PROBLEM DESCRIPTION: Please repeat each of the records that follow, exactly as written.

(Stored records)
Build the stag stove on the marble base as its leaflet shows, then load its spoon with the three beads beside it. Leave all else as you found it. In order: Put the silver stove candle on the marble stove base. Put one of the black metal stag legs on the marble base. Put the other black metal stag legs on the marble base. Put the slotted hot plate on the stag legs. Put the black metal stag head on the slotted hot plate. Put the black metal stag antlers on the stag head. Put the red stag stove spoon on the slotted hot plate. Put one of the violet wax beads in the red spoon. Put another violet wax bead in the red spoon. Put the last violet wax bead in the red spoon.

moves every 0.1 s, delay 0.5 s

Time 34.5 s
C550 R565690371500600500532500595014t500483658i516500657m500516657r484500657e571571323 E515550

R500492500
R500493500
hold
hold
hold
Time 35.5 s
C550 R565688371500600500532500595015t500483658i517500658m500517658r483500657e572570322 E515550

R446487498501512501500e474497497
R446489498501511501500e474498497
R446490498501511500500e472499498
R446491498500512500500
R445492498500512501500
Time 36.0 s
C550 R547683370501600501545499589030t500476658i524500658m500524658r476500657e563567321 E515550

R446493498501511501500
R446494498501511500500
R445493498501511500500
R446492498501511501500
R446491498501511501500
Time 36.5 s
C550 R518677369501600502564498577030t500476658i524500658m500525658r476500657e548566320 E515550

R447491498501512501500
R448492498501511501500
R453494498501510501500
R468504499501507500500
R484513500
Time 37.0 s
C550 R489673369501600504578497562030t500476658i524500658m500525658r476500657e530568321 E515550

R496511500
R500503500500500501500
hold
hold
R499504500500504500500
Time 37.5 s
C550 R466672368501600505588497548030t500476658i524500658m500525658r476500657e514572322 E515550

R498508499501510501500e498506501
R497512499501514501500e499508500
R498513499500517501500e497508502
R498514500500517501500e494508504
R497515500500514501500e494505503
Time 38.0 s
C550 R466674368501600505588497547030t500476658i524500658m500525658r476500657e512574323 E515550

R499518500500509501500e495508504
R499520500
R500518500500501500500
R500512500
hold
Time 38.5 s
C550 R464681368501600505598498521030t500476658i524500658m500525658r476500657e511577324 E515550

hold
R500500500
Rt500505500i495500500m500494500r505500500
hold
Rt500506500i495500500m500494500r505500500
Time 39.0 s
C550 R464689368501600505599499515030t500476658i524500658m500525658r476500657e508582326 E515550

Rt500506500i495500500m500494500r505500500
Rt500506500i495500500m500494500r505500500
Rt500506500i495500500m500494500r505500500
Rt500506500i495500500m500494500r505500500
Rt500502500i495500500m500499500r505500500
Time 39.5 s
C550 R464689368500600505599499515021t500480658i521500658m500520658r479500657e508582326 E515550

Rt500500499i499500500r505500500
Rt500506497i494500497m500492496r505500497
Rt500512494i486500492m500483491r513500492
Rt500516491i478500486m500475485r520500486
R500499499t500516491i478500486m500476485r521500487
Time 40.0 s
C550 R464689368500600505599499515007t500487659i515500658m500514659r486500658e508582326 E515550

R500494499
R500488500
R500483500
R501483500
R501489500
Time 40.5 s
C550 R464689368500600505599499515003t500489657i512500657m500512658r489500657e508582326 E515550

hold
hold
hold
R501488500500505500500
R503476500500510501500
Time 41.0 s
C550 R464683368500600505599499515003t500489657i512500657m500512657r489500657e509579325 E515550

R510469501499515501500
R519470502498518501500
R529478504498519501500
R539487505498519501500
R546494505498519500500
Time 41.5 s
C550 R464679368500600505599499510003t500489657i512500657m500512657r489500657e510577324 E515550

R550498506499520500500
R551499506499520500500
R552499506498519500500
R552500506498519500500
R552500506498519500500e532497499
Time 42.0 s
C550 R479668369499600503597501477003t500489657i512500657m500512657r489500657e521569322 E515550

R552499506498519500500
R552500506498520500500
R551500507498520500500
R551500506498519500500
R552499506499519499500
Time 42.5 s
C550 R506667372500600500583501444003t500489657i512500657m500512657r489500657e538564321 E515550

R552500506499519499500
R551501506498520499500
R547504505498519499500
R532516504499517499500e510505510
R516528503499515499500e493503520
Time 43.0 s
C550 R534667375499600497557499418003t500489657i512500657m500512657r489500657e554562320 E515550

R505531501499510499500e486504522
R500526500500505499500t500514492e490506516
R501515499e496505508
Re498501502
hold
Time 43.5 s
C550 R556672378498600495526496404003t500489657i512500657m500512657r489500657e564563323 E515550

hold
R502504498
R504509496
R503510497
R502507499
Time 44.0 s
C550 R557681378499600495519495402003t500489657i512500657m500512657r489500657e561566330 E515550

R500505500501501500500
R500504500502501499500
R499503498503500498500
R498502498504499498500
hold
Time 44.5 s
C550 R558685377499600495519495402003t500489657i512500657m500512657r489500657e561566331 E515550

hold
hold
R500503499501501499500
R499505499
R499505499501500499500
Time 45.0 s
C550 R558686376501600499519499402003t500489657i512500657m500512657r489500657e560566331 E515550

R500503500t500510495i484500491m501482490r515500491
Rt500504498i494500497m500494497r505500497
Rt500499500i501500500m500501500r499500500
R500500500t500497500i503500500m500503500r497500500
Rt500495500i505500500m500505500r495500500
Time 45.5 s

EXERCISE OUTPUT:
Build the stag stove on the marble base as its leaflet shows, then load its spoon with the three beads beside it. Leave all else as you found it. In order: Put the silver stove candle on the marble stove base. Put one of the black metal stag legs on the marble base. Put the other black metal stag legs on the marble base. Put the slotted hot plate on the stag legs. Put the black metal stag head on the slotted hot plate. Put the black metal stag antlers on the stag head. Put the red stag stove spoon on the slotted hot plate. Put one of the violet wax beads in the red spoon. Put another violet wax bead in the red spoon. Put the last violet wax bead in the red spoon.

moves every 0.1 s, delay 0.5 s

Time 34.5 s
C550 R565690371500600500532500595014t500483658i516500657m500516657r484500657e571571323 E515550

R500492500
R500493500
hold
hold
hold
Time 35.5 s
C550 R565688371500600500532500595015t500483658i517500658m500517658r483500657e572570322 E515550

R446487498501512501500e474497497
R446489498501511501500e474498497
R446490498501511500500e472499498
R446491498500512500500
R445492498500512501500
Time 36.0 s
C550 R547683370501600501545499589030t500476658i524500658m500524658r476500657e563567321 E515550

R446493498501511501500
R446494498501511500500
R445493498501511500500
R446492498501511501500
R446491498501511501500
Time 36.5 s
C550 R518677369501600502564498577030t500476658i524500658m500525658r476500657e548566320 E515550

R447491498501512501500
R448492498501511501500
R453494498501510501500
R468504499501507500500
R484513500
Time 37.0 s
C550 R489673369501600504578497562030t500476658i524500658m500525658r476500657e530568321 E515550

R496511500
R500503500500500501500
hold
hold
R499504500500504500500
Time 37.5 s
C550 R466672368501600505588497548030t500476658i524500658m500525658r476500657e514572322 E515550

R498508499501510501500e498506501
R497512499501514501500e499508500
R498513499500517501500e497508502
R498514500500517501500e494508504
R497515500500514501500e494505503
Time 38.0 s
C550 R466674368501600505588497547030t500476658i524500658m500525658r476500657e512574323 E515550

R499518500500509501500e495508504
R499520500
R500518500500501500500
R500512500
hold
Time 38.5 s
C550 R464681368501600505598498521030t500476658i524500658m500525658r476500657e511577324 E515550

hold
R500500500
Rt500505500i495500500m500494500r505500500
hold
Rt500506500i495500500m500494500r505500500
Time 39.0 s
C550 R464689368501600505599499515030t500476658i524500658m500525658r476500657e508582326 E515550

Rt500506500i495500500m500494500r505500500
Rt500506500i495500500m500494500r505500500
Rt500506500i495500500m500494500r505500500
Rt500506500i495500500m500494500r505500500
Rt500502500i495500500m500499500r505500500
Time 39.5 s
C550 R464689368500600505599499515021t500480658i521500658m500520658r479500657e508582326 E515550

Rt500500499i499500500r505500500
Rt500506497i494500497m500492496r505500497
Rt500512494i486500492m500483491r513500492
Rt500516491i478500486m500475485r520500486
R500499499t500516491i478500486m500476485r521500487
Time 40.0 s
C550 R464689368500600505599499515007t500487659i515500658m500514659r486500658e508582326 E515550

R500494499
R500488500
R500483500
R501483500
R501489500
Time 40.5 s
C550 R464689368500600505599499515003t500489657i512500657m500512658r489500657e508582326 E515550

hold
hold
hold
R501488500500505500500
R503476500500510501500
Time 41.0 s
C550 R464683368500600505599499515003t500489657i512500657m500512657r489500657e509579325 E515550

R510469501499515501500
R519470502498518501500
R529478504498519501500
R539487505498519501500
R546494505498519500500
Time 41.5 s
C550 R464679368500600505599499510003t500489657i512500657m500512657r489500657e510577324 E515550

R550498506499520500500
R551499506499520500500
R552499506498519500500
R552500506498519500500
R552500506498519500500e532497499
Time 42.0 s
C550 R479668369499600503597501477003t500489657i512500657m500512657r489500657e521569322 E515550

R552499506498519500500
R552500506498520500500
R551500507498520500500
R551500506498519500500
R552499506499519499500
Time 42.5 s
C550 R506667372500600500583501444003t500489657i512500657m500512657r489500657e538564321 E515550

R552500506499519499500
R551501506498520499500
R547504505498519499500
R532516504499517499500e510505510
R516528503499515499500e493503520
Time 43.0 s
C550 R534667375499600497557499418003t500489657i512500657m500512657r489500657e554562320 E515550

R505531501499510499500e486504522
R500526500500505499500t500514492e490506516
R501515499e496505508
Re498501502
hold
Time 43.5 s
C550 R556672378498600495526496404003t500489657i512500657m500512657r489500657e564563323 E515550

hold
R502504498
R504509496
R503510497
R502507499
Time 44.0 s
C550 R557681378499600495519495402003t500489657i512500657m500512657r489500657e561566330 E515550

R500505500501501500500
R500504500502501499500
R499503498503500498500
R498502498504499498500
hold
Time 44.5 s
C550 R558685377499600495519495402003t500489657i512500657m500512657r489500657e561566331 E515550

hold
hold
R500503499501501499500
R499505499
R499505499501500499500
Time 45.0 s
C550 R558686376501600499519499402003t500489657i512500657m500512657r489500657e560566331 E515550

R500503500t500510495i484500491m501482490r515500491
Rt500504498i494500497m500494497r505500497
Rt500499500i501500500m500501500r499500500
R500500500t500497500i503500500m500503500r497500500
Rt500495500i505500500m500505500r495500500
Time 45.5 s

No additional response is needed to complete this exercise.